システムクロックとハードウェアクロックの同時設定する

 現代のコンピュータシステムにおいて、正確な時刻管理は非常に重要です。正確な時刻設定は、ログ管理、スケジュールタスク、データの一貫性、およびセキュリティ対策において不可欠です。Linuxシステムでは、時刻管理のためにシステムクロックとハードウェアクロックの二つの時計が使用されます。システムクロックは、オペレーティングシステムが稼働している間に使用されるソフトウェアクロックであり、ハードウェアクロック(リアルタイムクロック、RTC)は、システムの電源がオフのときでも時間を保持するために使用されます。

 これらのクロックを適切に管理し、同期させることはシステム管理者にとって重要なタスクです。そのために使用される主要なツールの一つがtimedatectlコマンドです。timedatectlコマンドは、システムクロックとハードウェアクロックの時刻設定、タイムゾーンの設定、およびNTP(Network Time Protocol)の有効化や無効化を行うための強力なツールです。

timedatectl コマンドの概要

 timedatectlコマンドは、Linuxシステムの時刻とタイムゾーンの設定を管理するための強力なツールです。このコマンドは、システムクロックとハードウェアクロックの両方を同時に設定することができ、NTP(Network Time Protocol)の有効化や無効化も行えます。

【構文】
timedatectl [サブコマンド]

主なサブコマンドと説明

サブコマンド説明
status現在のシステムクロック、ハードウェアクロック、タイムゾーン、およびNTPの状態を表示します。
set-time YYYY-MM-DD HH:MM:SS指定した日時にシステムクロックとハードウェアクロックを設定します。
set-ntp yes|noNTPを使用するかどうかを設定します。
set-timezone タイムゾーン名タイムゾーンを設定します。
主なサブコマンドと説明

コマンドの使用例と解説

1.システムクロック、ハードウェアクロック、タイムゾーン、およびNTPの状態を表示する。

・「timedatectl status」コマンドを実行します

 このコマンドは現在のシステムクロック、ハードウェアクロック、タイムゾーン、およびNTPの状態を表示します。「timedatectl 」と入力しても同様の出力となります。

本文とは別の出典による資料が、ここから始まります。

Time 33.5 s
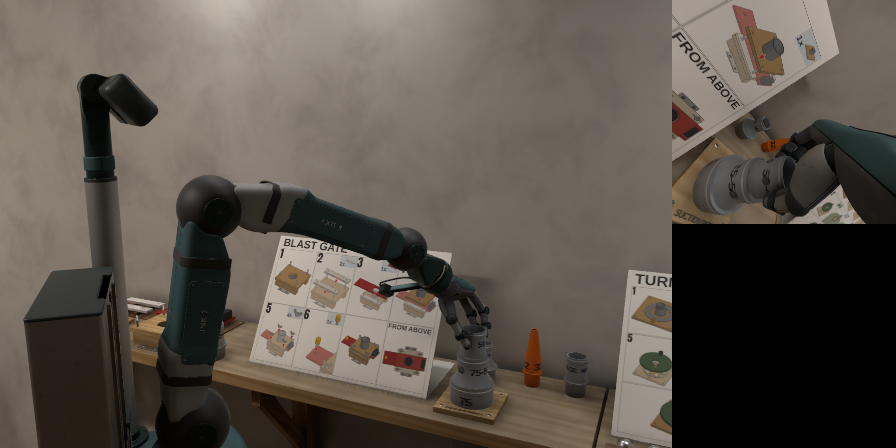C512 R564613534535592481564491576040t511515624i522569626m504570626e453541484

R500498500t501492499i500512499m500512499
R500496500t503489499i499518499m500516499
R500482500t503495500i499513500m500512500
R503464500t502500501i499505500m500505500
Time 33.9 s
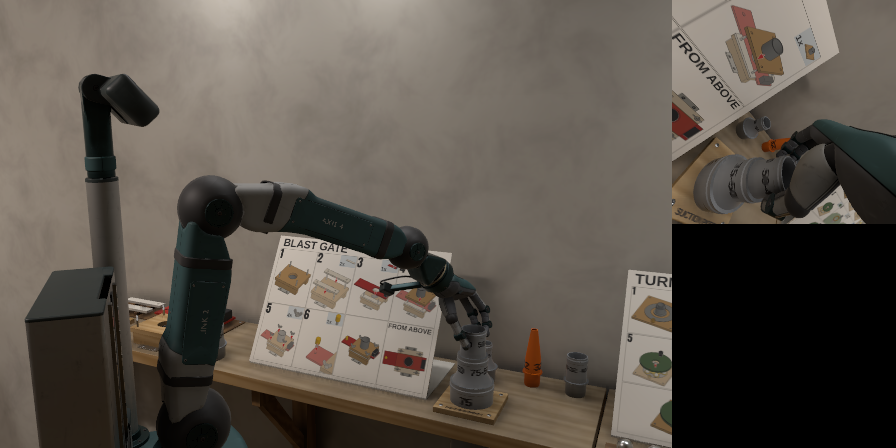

user01@ubuntu-vm:~$ timedatectl status
               Local time: 水 2024-07-17 00:45:28 JST # タイムゾーンに基づく現在の日時
           Universal time: 火 2024-07-16 15:45:28 UTC # 協定世界時基づく現在の日時
                 RTC time: 火 2024-07-16 15:45:28 # ハードウェアクロックの日時
                Time zone: Asia/Tokyo (JST, +0900) # タイムゾーン
System clock synchronized: yes
              NTP service: active
          RTC in local TZ: no

2.指定した日時にシステムクロックとハードウェアクロックを設定する。

・「timedatectl set-time "2024-07-16 15:30:00"」コマンドを実行します

このコマンドはシステムクロックとハードウェアクロックを指定した日時に設定します。

user01@ubuntu-vm:~$ timedatectl set-time "2024-07-16 15:30:00"
Failed to set time: Automatic time synchronization is enabled

 「Failed to set time: Automatic time synchronization is enabled」とエラーが表示される場合は、「3」の操作を行います。

3.自動日時設定を無効にする。

 「2」の操作で「Failed to set time: Automatic time synchronization is enabled」とエラーが表示される場合は、以下の操作を行います。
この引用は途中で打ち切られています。